Before getting more women in the boardroom, we need more women who work in cubicles to stay long enough so they can attain leadership positions.

Legions of female college graduates are entering the workforce with lofty aspirations about becoming executives. In fact, more women than men aspire to top management when they are in the first two years on the job, according to a report on gender parity published recently by Bain & Company.

Then, something striking happens.

After as little as two years on the job, many women lose their ambition – measured by whether they seek executive roles – by more than 60%, while men’s ambition level stays the same. Among experienced employees, just 16% of women aspire for a top job compared with 34% of men. Also, as they move up the ranks in their career, women’s confidence falls by about half, while men’s stays unchanged.

Partly as a result, women fill only 5% of CEO roles at Fortune 500 companies and comprise 17% of board members.

“The difference is striking,” says Julie Coffman, partner with the Bain & Co. Chicago office and the chair of Bain’s Global Women’s Leadership Council. “We need to unpack what is happening during those early to mid-level years of a career that is changing these aspiration and confidence levels so dramatically.”
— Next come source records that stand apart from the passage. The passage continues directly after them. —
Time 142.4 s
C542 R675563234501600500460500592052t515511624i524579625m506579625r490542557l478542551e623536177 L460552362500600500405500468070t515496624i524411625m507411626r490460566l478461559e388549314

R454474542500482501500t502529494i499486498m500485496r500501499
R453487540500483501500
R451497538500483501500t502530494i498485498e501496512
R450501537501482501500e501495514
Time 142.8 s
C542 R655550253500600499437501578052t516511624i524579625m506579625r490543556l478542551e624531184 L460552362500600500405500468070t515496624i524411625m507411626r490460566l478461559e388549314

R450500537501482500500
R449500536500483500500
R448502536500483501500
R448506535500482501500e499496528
An easy explanation would be that more women than men take time off work to have children and start families. Yet when Bain took a deeper look at the data, marital and parental status did not significantly differ for women who aspire to the C-Suite and those who don’t. Instead, Bain’s research indicated that women’s confidence and aspiration levels erode because they don’t feel supported by their supervisors and they had a hard time fitting into stereotypes of success within the company. Women have far fewer role models in senior and top management than men do.

To bridge the gap, direct supervisors at a mid-management level – as opposed to human relations or leadership teams – need to fundamentally drive employee loyalty and engagement, says Coffman. To do this, companies need to convince frontline managers that investing time into getting to know their employees makes good business sense.
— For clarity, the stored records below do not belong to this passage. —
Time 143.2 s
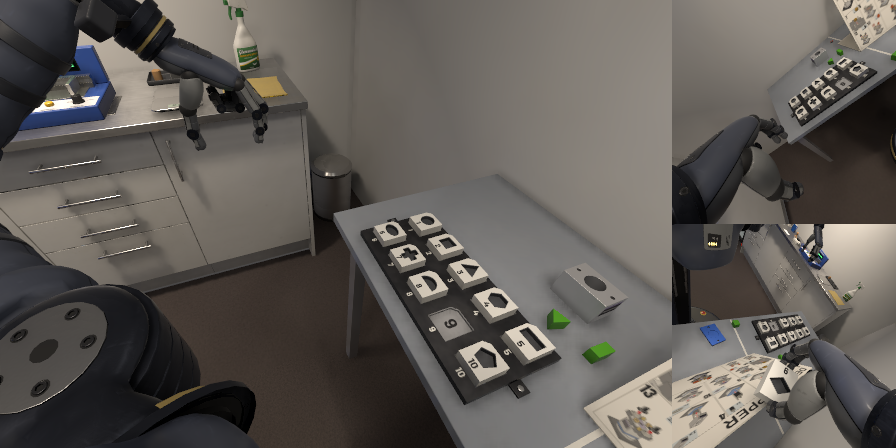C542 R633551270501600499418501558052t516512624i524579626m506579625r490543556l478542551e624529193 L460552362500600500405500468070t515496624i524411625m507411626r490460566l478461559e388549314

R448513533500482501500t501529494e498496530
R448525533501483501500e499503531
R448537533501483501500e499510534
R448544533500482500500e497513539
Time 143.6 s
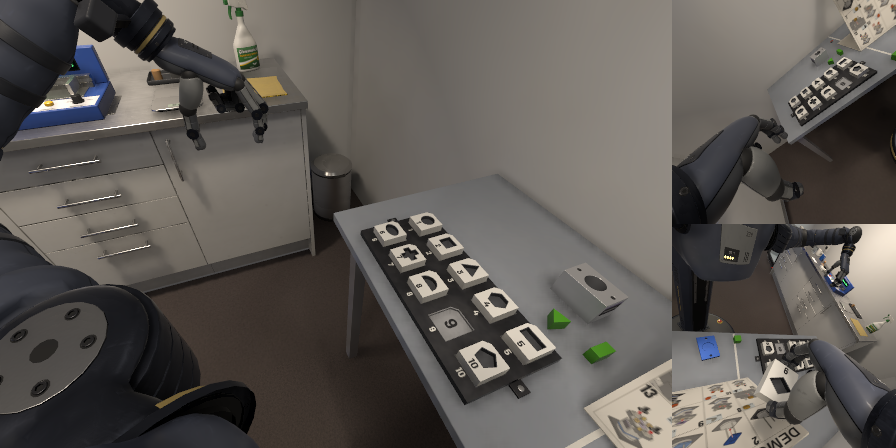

But with so many mid-level managers working within any given organization, Coffman said the proposition can be challenging. Yet training and encouraging managers to be more intentional on the impact they have on the trajectory of their direct reports’ careers is key, she added.

“It’s convenient to point to the boardroom and say it’s a quick fix to appoint some leaders and we’re done,” says Coffman. “The harder work is at the mid-level when everyday you have a supervisor and a supervisee interacting. You have those moments of truth where you are either nurturing those aspirations and cultivating that confidence or you are not.”
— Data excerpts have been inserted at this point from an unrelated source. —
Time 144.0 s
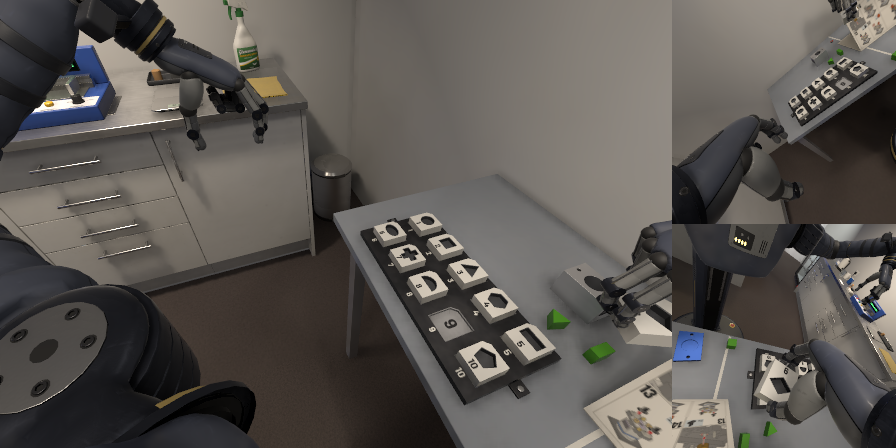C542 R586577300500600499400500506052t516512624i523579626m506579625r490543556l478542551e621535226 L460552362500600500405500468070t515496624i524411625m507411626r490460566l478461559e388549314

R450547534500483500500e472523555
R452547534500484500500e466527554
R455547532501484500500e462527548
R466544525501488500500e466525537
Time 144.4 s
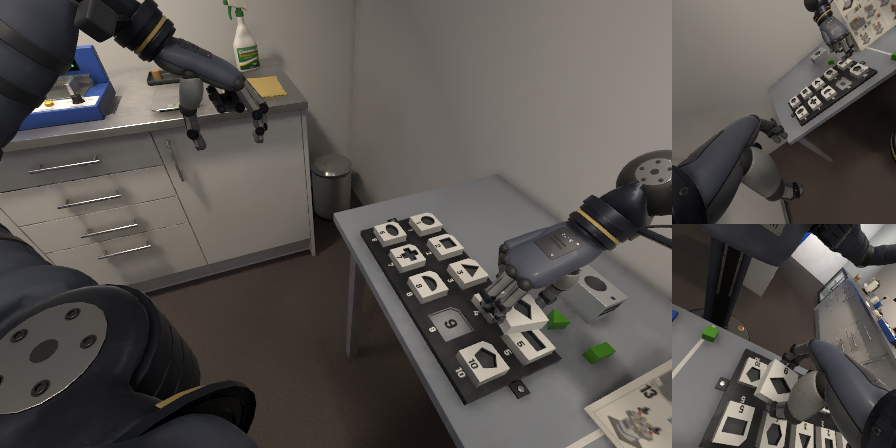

Training and encouraging managers to be more intentional on the impact they have on the trajectory of their direct reports’ careers is key, she added.

Indeed, other studies have pointed to additional problems that may be preventing women from attaining leadership roles in corporate America. Unconscious bias against women leaders and overt discrimination against promoting women are also problems ingrained in many work cultures that executives teams need to actively work against.

Eve Ellis, a financial adviser with the Matterhorn Group at Morgan Stanley Wealth Management, agrees that investing resources at a mid-level to foster women’s career aspirations is a “no-brainer.” Ellis co-runs a fund at Morgan Stanley — the Parity Fund — that only invests in companies that have demonstrated a commitment to including women on their corporate boards. The key to getting more mid-level managers to take the diversity proposition seriously is to pitch it to them as a clear business objective, she says.